Background: Testosterone levels in newborns are changing over the first weeks of life. This dynamic change is making the assessment of infants with ambiguous genitalia complicated. The Clinical laboratory at Karolinska offer two different methods for measurement of serum testosterone, ECLIA (electrochemiluminescense immunoassay) and Liquid chromatography–tandem mass spectrometry (LC–MS/MS). It is important to evaluate these two methods in the neonatal period and the use of them in the diagnostic work-up in newborns with atypical genitalia or genital ambiguity.

Objectives: To measure testosterone in serum of newborn boys and girls, to obtain reference values of importance in the hormonal evaluation of a newborn with ambiguous genitalia.

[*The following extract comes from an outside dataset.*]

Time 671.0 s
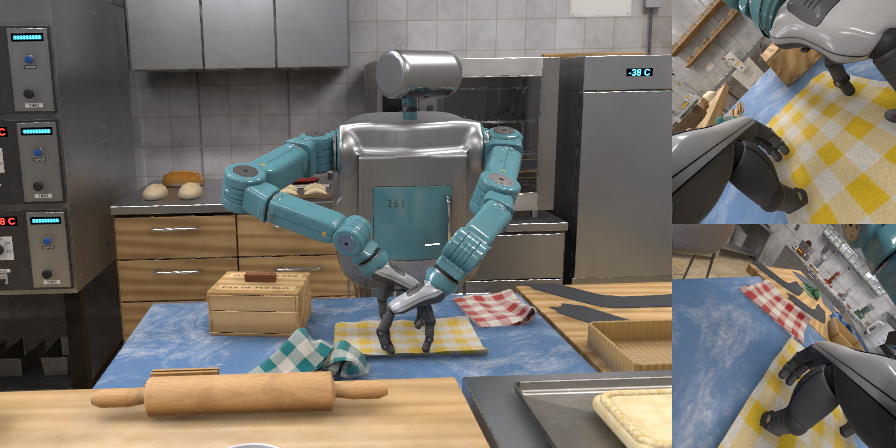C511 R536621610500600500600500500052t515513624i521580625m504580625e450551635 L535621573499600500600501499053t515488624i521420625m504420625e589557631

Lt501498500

In addition, we wanted to see if genital masculinisation could be related to the testosterone levels in boys and girls respectively.

Method: Testosterone was analysed using two methods: ECLIA and LC–MS/MS. Blood sample were obtained from 45 full-term babies, at the same time as the neonatal screening sample, day 2–3. Clinical data in 100 babies for penis and clitoris length and Ano-genital distances (AGD) were collected using digital calipers. AGDas: anus to posterior base of scrotum, AGDap: to anterior base of penis, AGDaf: to fourchette, AGDac: to anterior base of clitoris.

Results: S-testosterone (ECLIA) in male full-term babies (N=20) mean 7.5 nmol/L (4.8–15.0 nmol/L). Female full-term (N=24) mean 5.1 nmol/L (2.0–7.8 nmol/L). S-testosterone (LC-MS/MS) in male full-term babies (N=22) mean 1.9 nmol/L (0.3–4.9 nmol/L). Female full-term (N=23) mean 0.2 nmol/L (0.1–0.6 nmol/L). Correlation between the ECLIA and the LC-MS/MS methods was moderate positive (Correlation coefficients 0,55). Penis length (N=52) mean 3.19 cm (2.15–4.15 cm) with no correlation between penis length and testosterone, neither method. AGDas/ap in males was 0.53 and with no correlation with testosterone. AGDaf/ac in females was 0.43 and there was a low negative correlation between AGDaf/ac and testosterone with the ECLIA method (Correlation coefficient −0.44) and no correlation with the LC-MS/MS method (Correlation coefficient −0.25).

Conclusion: Testosterone levels were, as expected, significantly higher in the boys. The ECLIA method gave testosterone varying between 2.0 and 7.8 in the girls, most likely due to cross reactivity with adrenal metabolites. The LC- MS/MS method gave considerably lower measurements. Knowledge on the normal levels of testosterone in the neonatal period is essential and valuable for adequate evaluation when assessing babies with genital ambiguity.